Anonymous wrote:
Anonymous wrote:I was so sick of hearing a colleague complain that I just kinda lit in to him one day. We worked in a Network Operations Center monitoring networks and devices so we didn't have cubes, we had workstations, several in one room. Everyone always heard everything he said. He came in to work one day and I said something along the lines of "Good Morning." His response was "What's so fuckin' good about it?!" After listening to him for months, I basically told him to shut the fuck up and if he didn't have anything nice to say, don't say anything at all because, honestly, the shitstorm he rained on everyone was getting pretty old.
Like 5 people looked at me and smiled. He definitely mellowed out after that.

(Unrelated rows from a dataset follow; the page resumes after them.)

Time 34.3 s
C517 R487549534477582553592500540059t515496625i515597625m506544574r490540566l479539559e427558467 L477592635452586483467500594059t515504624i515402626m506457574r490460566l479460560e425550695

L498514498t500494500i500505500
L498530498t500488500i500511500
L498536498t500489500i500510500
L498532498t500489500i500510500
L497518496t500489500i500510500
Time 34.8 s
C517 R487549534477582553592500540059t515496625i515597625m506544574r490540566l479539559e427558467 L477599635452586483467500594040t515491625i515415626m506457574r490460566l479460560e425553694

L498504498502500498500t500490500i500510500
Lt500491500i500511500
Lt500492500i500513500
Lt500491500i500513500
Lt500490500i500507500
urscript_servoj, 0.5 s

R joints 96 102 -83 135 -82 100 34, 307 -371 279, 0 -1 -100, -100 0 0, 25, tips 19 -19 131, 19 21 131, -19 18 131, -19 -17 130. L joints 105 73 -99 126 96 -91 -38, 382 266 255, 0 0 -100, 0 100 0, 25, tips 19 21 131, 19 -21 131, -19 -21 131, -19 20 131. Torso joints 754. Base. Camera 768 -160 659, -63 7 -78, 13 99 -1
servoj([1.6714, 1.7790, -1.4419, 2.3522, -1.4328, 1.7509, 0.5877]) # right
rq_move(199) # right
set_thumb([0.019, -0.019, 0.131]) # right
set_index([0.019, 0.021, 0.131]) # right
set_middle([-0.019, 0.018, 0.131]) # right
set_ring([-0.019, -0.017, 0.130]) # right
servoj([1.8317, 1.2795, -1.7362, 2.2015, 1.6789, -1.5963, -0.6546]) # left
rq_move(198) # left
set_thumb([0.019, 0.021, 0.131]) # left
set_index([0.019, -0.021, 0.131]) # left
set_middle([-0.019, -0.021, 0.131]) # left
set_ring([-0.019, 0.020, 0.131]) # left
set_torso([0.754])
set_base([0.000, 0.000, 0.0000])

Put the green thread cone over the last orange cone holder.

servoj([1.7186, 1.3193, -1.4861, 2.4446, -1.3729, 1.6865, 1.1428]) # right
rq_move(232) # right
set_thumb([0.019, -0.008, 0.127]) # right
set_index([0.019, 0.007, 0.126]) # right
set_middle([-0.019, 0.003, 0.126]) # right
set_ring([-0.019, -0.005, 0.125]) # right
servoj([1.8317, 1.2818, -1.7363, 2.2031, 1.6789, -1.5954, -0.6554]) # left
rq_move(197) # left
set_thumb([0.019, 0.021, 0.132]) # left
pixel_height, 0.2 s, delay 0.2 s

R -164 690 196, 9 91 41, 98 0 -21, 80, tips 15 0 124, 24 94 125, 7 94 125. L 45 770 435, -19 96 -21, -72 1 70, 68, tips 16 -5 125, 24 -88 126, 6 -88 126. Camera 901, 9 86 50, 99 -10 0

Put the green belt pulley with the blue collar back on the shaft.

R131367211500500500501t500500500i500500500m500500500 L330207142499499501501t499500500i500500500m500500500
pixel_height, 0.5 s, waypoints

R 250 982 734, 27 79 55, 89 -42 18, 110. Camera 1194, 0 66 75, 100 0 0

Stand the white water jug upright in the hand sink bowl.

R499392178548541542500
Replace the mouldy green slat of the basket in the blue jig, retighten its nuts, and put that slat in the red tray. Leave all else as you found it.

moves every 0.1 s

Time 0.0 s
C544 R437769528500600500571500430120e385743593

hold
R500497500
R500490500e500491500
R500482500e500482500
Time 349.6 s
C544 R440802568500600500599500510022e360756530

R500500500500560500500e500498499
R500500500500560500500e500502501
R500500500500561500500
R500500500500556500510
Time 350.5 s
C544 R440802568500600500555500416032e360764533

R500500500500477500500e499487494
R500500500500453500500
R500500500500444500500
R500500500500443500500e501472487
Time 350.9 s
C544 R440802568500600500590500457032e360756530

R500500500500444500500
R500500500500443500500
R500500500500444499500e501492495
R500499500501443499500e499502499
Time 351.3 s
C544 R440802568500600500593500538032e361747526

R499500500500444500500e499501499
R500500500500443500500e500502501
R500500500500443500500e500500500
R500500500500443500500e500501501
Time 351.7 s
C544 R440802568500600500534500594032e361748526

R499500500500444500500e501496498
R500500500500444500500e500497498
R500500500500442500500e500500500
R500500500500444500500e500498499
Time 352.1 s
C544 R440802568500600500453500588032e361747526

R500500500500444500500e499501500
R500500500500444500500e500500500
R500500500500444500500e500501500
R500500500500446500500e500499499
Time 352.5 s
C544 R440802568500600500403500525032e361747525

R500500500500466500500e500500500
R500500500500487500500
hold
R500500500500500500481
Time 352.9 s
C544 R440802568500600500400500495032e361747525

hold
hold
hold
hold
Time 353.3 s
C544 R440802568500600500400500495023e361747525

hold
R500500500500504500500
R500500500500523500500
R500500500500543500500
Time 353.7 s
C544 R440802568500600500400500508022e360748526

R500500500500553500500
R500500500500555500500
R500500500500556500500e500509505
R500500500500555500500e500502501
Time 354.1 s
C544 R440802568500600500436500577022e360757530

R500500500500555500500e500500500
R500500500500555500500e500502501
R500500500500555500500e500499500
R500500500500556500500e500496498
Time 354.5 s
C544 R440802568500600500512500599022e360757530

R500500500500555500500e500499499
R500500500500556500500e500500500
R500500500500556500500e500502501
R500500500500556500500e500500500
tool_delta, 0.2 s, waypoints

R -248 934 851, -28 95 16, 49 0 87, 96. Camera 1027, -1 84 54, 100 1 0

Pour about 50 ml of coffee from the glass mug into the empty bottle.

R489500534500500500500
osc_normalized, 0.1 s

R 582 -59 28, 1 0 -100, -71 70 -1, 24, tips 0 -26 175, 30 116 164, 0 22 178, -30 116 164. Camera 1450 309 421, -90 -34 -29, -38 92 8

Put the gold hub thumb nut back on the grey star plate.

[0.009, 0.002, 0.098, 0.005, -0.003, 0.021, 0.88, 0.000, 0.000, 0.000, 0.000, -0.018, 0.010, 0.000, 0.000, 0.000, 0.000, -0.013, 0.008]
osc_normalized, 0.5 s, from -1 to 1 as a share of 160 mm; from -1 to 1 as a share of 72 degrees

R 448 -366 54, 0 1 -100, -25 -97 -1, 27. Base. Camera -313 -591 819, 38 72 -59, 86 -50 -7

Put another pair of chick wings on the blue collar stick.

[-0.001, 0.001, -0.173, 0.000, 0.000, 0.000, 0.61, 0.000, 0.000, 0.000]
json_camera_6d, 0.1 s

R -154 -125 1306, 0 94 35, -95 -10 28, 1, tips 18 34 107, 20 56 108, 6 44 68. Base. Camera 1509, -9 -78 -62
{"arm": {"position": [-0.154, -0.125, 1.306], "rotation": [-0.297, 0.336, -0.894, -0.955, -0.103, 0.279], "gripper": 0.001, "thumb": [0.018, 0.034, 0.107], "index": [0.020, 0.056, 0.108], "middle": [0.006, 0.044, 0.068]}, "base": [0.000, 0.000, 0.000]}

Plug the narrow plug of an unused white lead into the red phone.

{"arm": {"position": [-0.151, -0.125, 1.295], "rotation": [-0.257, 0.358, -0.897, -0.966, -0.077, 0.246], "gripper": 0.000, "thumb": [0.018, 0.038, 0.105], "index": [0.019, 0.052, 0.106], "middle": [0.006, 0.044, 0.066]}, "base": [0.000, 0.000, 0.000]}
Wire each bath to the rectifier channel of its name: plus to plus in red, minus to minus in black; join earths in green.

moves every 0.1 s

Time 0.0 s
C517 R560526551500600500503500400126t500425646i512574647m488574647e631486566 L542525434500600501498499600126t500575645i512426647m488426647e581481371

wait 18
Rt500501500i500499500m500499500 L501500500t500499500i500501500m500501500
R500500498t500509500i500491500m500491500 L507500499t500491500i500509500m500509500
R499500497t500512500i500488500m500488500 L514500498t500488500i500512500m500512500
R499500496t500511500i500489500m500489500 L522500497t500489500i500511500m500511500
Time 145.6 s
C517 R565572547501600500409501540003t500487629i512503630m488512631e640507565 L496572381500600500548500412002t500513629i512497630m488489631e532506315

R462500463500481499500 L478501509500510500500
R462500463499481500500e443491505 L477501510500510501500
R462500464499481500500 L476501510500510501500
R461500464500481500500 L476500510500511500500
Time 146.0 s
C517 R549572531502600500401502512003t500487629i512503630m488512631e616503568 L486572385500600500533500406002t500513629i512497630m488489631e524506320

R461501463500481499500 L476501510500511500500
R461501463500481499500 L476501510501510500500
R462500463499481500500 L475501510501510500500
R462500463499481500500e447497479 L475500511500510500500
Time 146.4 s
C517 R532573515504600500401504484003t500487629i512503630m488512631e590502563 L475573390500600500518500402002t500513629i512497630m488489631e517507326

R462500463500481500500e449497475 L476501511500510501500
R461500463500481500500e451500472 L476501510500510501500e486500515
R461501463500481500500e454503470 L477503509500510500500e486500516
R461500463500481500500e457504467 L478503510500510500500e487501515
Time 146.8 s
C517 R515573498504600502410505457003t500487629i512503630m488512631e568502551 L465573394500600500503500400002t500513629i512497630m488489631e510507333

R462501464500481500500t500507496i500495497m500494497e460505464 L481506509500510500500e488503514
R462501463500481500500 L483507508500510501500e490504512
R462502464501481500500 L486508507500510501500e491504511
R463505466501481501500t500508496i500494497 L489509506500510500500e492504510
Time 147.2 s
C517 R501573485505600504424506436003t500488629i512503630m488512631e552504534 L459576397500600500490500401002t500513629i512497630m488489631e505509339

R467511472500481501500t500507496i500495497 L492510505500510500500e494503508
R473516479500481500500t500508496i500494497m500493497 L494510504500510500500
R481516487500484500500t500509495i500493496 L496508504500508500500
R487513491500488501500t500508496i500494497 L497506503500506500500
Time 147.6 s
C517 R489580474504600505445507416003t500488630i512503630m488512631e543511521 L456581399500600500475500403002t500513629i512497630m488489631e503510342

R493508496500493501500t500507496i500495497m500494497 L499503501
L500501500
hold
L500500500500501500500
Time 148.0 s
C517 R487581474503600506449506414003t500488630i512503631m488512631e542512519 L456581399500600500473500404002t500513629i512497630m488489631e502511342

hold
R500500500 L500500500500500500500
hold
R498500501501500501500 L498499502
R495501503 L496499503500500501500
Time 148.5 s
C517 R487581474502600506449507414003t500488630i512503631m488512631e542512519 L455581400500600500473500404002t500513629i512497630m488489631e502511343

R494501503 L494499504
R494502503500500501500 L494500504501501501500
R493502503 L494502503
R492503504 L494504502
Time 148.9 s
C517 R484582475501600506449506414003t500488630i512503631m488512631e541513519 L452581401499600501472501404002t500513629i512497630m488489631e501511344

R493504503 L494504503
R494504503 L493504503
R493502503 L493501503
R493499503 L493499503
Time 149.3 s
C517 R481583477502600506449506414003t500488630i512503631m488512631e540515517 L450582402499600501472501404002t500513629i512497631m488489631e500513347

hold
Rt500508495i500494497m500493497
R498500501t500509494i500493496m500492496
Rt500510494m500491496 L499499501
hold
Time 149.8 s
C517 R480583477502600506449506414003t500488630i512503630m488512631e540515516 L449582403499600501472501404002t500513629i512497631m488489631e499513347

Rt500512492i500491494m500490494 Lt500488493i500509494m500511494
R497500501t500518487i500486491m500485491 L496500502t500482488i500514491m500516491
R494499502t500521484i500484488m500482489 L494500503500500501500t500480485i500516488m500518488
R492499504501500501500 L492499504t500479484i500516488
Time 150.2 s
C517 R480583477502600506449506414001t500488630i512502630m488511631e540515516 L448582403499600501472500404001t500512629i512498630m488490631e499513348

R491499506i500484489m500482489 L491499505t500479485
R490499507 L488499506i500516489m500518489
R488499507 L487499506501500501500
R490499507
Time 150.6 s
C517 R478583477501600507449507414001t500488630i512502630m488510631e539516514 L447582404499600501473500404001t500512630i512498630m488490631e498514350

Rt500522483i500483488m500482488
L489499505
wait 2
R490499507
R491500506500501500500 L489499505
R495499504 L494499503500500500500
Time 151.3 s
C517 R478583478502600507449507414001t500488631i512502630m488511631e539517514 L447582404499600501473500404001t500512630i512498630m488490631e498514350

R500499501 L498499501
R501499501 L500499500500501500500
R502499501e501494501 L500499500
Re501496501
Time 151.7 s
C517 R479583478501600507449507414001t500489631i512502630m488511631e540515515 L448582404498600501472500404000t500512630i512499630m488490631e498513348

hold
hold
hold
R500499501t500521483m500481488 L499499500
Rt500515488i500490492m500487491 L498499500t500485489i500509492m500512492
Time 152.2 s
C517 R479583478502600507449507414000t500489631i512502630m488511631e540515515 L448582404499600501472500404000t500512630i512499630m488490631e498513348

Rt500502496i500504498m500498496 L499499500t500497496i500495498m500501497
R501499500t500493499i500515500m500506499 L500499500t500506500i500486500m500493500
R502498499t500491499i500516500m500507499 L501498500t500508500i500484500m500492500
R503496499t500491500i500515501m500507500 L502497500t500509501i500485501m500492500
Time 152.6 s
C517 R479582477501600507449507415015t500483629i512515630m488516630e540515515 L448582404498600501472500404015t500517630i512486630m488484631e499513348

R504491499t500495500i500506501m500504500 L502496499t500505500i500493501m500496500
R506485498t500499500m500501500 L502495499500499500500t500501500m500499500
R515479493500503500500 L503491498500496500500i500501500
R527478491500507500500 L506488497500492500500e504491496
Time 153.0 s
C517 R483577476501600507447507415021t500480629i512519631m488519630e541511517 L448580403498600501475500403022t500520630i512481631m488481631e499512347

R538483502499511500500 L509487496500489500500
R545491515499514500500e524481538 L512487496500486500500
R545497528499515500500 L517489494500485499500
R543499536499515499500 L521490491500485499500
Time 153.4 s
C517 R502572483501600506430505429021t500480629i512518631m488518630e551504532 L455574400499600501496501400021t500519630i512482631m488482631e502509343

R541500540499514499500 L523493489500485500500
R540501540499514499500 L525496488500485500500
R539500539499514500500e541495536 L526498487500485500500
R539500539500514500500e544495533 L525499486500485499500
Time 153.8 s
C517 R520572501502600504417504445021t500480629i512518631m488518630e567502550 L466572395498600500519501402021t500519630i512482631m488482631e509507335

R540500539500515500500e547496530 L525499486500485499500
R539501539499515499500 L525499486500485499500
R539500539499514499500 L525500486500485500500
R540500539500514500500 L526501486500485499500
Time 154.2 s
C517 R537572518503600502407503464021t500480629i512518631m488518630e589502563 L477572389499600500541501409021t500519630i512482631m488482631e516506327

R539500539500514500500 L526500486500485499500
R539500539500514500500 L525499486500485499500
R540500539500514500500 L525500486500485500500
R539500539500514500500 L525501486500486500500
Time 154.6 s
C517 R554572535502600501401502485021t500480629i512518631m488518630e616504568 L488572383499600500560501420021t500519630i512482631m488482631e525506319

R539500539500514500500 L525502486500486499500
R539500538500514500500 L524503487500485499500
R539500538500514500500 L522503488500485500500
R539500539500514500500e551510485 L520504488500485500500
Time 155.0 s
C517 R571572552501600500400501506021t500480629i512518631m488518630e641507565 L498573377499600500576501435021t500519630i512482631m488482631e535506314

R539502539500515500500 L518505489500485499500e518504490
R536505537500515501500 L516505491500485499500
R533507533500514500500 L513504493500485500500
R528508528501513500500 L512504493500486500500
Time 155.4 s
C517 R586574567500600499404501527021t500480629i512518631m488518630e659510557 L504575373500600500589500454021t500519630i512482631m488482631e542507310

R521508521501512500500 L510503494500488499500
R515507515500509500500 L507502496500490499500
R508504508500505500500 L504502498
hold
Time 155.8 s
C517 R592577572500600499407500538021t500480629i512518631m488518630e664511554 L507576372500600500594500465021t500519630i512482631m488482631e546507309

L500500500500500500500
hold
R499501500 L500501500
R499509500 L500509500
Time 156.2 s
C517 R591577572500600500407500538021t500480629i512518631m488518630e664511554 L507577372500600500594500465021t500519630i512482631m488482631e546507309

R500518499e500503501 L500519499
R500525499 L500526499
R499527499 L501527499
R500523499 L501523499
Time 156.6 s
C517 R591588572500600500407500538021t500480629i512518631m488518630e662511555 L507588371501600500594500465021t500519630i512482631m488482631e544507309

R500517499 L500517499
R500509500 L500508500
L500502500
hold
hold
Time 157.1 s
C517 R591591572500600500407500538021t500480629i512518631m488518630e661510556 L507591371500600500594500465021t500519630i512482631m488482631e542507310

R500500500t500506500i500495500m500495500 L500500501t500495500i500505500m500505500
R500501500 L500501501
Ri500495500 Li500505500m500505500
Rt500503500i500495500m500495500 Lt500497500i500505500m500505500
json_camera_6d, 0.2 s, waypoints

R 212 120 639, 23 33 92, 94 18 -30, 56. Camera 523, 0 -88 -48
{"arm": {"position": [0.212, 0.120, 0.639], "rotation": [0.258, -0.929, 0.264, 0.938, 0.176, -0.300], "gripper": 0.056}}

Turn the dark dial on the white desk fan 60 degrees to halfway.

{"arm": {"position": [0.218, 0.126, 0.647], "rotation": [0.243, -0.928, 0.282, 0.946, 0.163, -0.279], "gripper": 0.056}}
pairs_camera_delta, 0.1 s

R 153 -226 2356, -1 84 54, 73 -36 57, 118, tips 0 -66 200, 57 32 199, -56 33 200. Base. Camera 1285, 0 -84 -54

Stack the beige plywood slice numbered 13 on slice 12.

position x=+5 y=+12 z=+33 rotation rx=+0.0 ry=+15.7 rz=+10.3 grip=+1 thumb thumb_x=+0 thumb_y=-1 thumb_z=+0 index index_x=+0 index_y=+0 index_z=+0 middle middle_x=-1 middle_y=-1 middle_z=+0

Granted the "what's so fuckin' good about it" sounds like an odd comment, but I can't think of any universe in which your response isn't a very mean thing to say. The fact that you had tacit approval from colleagues to marginalize this other, unpopular colleague, hardly makes it right.
Bullied children are often marginalized because something they're doing really does bother the children around them. It has always seemed to me to grow out of some kind of instinct to cull the herd, and children with poor social skills are targeted. If you listen to a tween explain why he/she tried to exclude or insult a classmate, the justifications sound a lot like this thread. There's usually something annoying about the victim, and the bully will point to that and say, "See! Why do we have to include/ put up with that?" The answer for them, of course, is that people have their quirks, and some are better at social interaction than others, but you have to remember that people's feelings need to be treated with basic respect simply because they're people. Saying that he disrespected you first because he annoyed you is really weak.
I expect his "mellowing" afterward meant he was hurt. Compare that with the "injury" he inflicted on you.